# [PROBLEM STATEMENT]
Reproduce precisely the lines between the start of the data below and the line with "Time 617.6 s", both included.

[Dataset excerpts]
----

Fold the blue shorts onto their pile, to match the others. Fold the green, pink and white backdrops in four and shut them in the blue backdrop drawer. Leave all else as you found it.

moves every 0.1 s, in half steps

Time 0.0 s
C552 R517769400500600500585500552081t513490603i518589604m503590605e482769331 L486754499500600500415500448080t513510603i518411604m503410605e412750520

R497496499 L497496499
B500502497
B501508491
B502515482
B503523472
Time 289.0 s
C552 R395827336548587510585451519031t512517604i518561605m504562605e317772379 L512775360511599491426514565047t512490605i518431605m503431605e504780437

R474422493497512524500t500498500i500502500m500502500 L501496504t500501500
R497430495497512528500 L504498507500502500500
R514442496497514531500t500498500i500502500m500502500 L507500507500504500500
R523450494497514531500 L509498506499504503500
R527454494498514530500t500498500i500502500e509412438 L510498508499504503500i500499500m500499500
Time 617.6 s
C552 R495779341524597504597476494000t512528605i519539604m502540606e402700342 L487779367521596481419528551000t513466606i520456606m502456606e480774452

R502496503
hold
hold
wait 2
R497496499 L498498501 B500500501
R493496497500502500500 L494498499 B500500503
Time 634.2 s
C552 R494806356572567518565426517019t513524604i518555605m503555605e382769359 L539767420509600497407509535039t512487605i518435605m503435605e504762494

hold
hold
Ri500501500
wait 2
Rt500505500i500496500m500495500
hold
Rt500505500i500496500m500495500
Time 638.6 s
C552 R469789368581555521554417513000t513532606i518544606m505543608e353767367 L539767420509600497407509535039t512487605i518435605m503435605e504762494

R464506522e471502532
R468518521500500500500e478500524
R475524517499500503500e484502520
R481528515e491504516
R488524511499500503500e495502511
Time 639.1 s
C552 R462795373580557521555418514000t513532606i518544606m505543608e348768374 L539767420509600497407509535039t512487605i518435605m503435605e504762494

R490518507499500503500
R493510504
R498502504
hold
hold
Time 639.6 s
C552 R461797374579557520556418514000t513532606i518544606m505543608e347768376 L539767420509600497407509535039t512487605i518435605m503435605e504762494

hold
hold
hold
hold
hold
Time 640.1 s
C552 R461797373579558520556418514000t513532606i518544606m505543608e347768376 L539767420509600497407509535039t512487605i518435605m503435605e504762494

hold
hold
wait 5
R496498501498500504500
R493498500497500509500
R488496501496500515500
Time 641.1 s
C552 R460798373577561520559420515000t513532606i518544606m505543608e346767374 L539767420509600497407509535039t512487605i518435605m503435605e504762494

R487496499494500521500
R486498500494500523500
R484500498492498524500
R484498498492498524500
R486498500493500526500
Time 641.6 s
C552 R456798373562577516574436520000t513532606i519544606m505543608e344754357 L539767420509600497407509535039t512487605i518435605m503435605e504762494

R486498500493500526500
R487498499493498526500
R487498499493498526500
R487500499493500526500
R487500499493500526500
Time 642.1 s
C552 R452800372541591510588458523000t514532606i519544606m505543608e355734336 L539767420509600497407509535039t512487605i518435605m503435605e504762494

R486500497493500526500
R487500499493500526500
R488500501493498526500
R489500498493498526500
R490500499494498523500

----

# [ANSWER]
Fold the blue shorts onto their pile, to match the others. Fold the green, pink and white backdrops in four and shut them in the blue backdrop drawer. Leave all else as you found it.

moves every 0.1 s, in half steps

Time 0.0 s
C552 R517769400500600500585500552081t513490603i518589604m503590605e482769331 L486754499500600500415500448080t513510603i518411604m503410605e412750520

R497496499 L497496499
B500502497
B501508491
B502515482
B503523472
Time 289.0 s
C552 R395827336548587510585451519031t512517604i518561605m504562605e317772379 L512775360511599491426514565047t512490605i518431605m503431605e504780437

R474422493497512524500t500498500i500502500m500502500 L501496504t500501500
R497430495497512528500 L504498507500502500500
R514442496497514531500t500498500i500502500m500502500 L507500507500504500500
R523450494497514531500 L509498506499504503500
R527454494498514530500t500498500i500502500e509412438 L510498508499504503500i500499500m500499500
Time 617.6 s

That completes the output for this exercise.